While we were receiving that important message, Dee proclaimed that the sphere was turning first orange and then yellow. Let’s listen in again to the happenings on the ship.

 

Crew:

 

…but we won’t worry about that now. Oh look, the sphere is starting to shimmer green.

 

(ding) 30 seconds and counting.

 

It’s yellow with some green. No, now it is green with just a little bit of yellow. No, no. Now it is totally green. Wowie.

 

Oh, look. There is some blue. We are turning blue. Oooo Blue. The green is going. There is no more green. We are solid blue. Solid blue with some Violet. More violet.

 

(ding) 20 seconds and counting.

 

Look at that! We are solid violet. There is no more blue.

 

(ding 10 seconds and counting)

 

Look, there is no violet. There is nothing. There is nothing.

 

(ding)

 

[Whispered Dee and Syd:]

 

Are we there yet?

 

I don’t know. I don’t see anything. Do you?

 

No I don’t.

 

We must be there then.

 

Where?

 

Nowhere.

 

Oh. Wait! What’s that?

 

What? Oh, wow. The Chronoscope must be starting to work…

 

 

 

One week later, Jimi, Jim, Tara, Syd and Dee are in a spectacular room on Zero 1. The main wall is filled with a breathtaking view of Earth, from Mars. It’s in 3D, and appears to be as real as the real thing.

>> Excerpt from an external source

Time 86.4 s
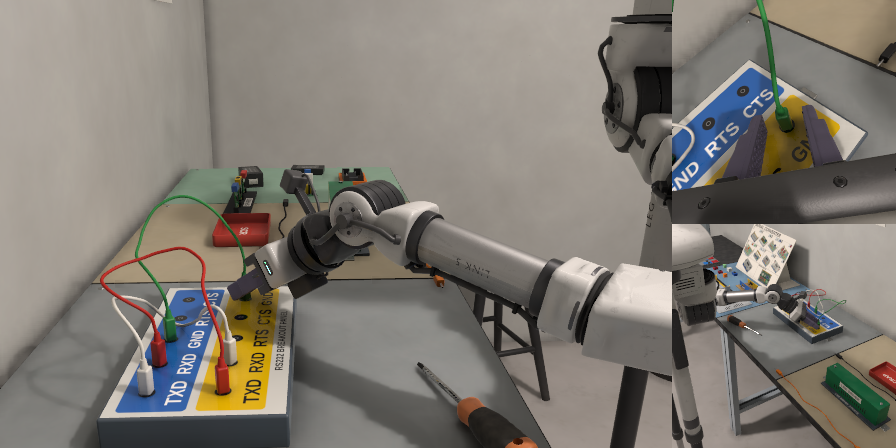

Long soft couches, a bar, and a very large sound system make this an ideal media room. Jimi is sitting close to the view screen, and furiously writing on a scrap of paper.

 

Dee, “What’s up Jimi?”

Jimi, “I wish I could’a been here when I wrote 3rd stone from the sun, man. I just came up with great lyrics.”

Jim, “You might want to check some other view. The image comes from a Time Bubble and you can send it anywhere you’d like.”

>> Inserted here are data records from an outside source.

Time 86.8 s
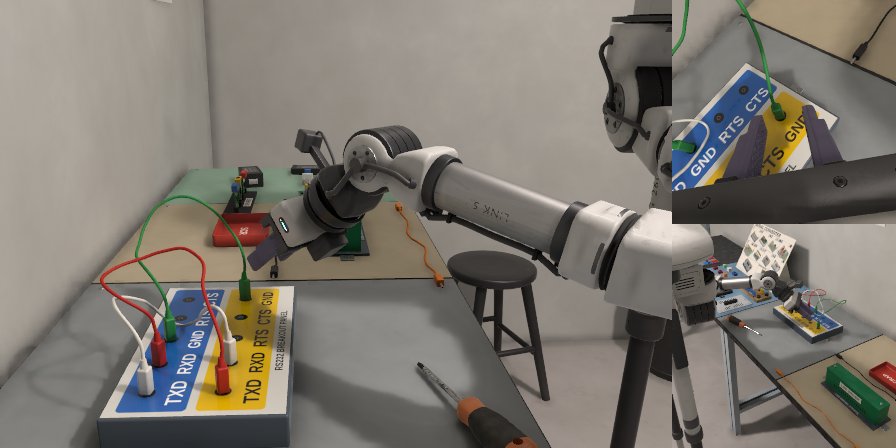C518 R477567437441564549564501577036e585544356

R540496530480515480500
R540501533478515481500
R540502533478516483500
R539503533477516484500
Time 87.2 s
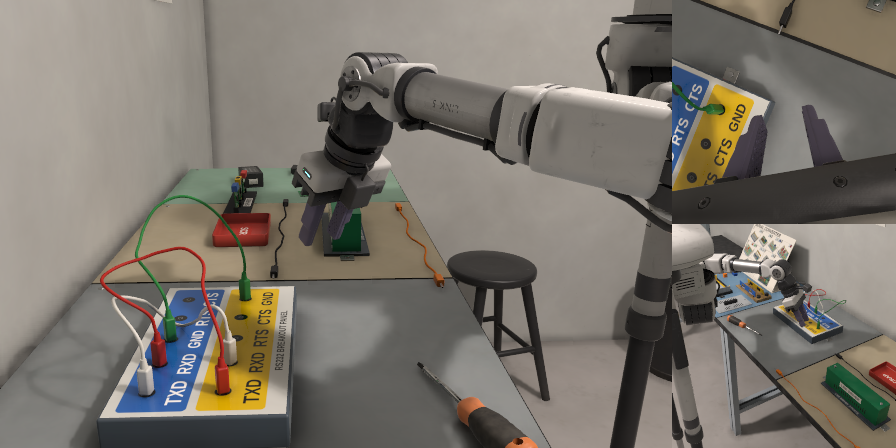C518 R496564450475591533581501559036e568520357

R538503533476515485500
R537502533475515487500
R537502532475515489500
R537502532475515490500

Syd, “If that’s true, why do we need to go to the Big Bang? Why not just send a probe to get better pictures?”

Dee, “Because!”

Jim, “I think what Dee means, is that there’s no substitute for being there. How many people could say they’ve been to the dawn of Creation, seen the Devil's Eye, literally been to Hell and come back alive. Of course we won’t be able to tell anyone!”

Dee, “There are a few other things we want to do. I’d very much like to get a bit of a view of human history, what happens to Earth, and to the people.”

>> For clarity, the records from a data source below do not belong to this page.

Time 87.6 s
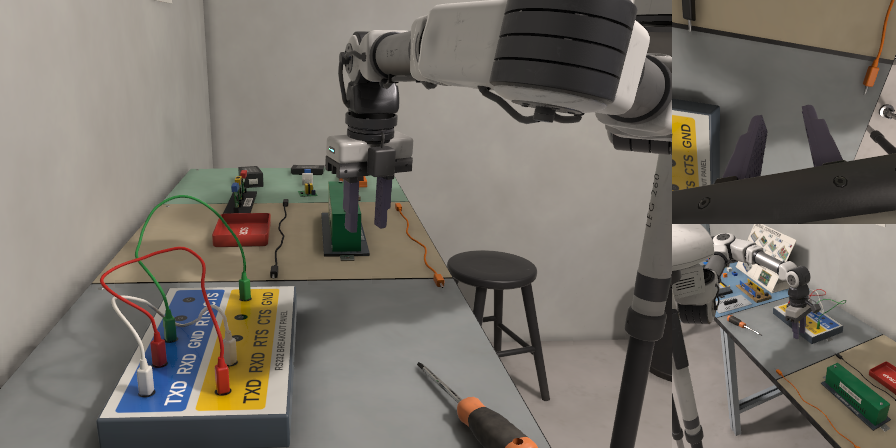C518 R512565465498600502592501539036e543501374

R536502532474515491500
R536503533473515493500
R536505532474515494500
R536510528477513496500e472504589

Syd, “Well, you could certainly just dial that up on the screen…”

Dee, “I’m going along for the ride, I have to. There are things I want to do, that can’t be done by a remote probe.”

Jim and Syd, “What?”

Dee, “I’ll tell you later, let’s focus on the first two goals. I want to take a trip. I’d like to go to Earth 100 years from now. I want to spend a bit of time there incognito, and learn something about our people’s future. Ever since reading The Time Machine I’ve wanted to know. Now I can. We can. Then, I want to watch as the Earth ages, right through until it no longer exists. We’ll have to follow the path of the planet through space, and stay in a slower time frame. It should be astonishing. I have no idea what to expect.”

Jim, “And the second goal is the Big Bang. We want to experience it first hand. We’ve purposely avoided stopping to see it so far in our travels. We want it to be a special experience. But, is Jimi coming?”

Dee, “It’s up to him…”

Syd, “And the 3rd goal? I’m not coming unless you tell me!”

Dee, “I want to pick up a copy of the very first issue of Mad Magazine, straight off the presses, or from a newsstand in New York, on the day it came out. I’ve always wanted to own it.”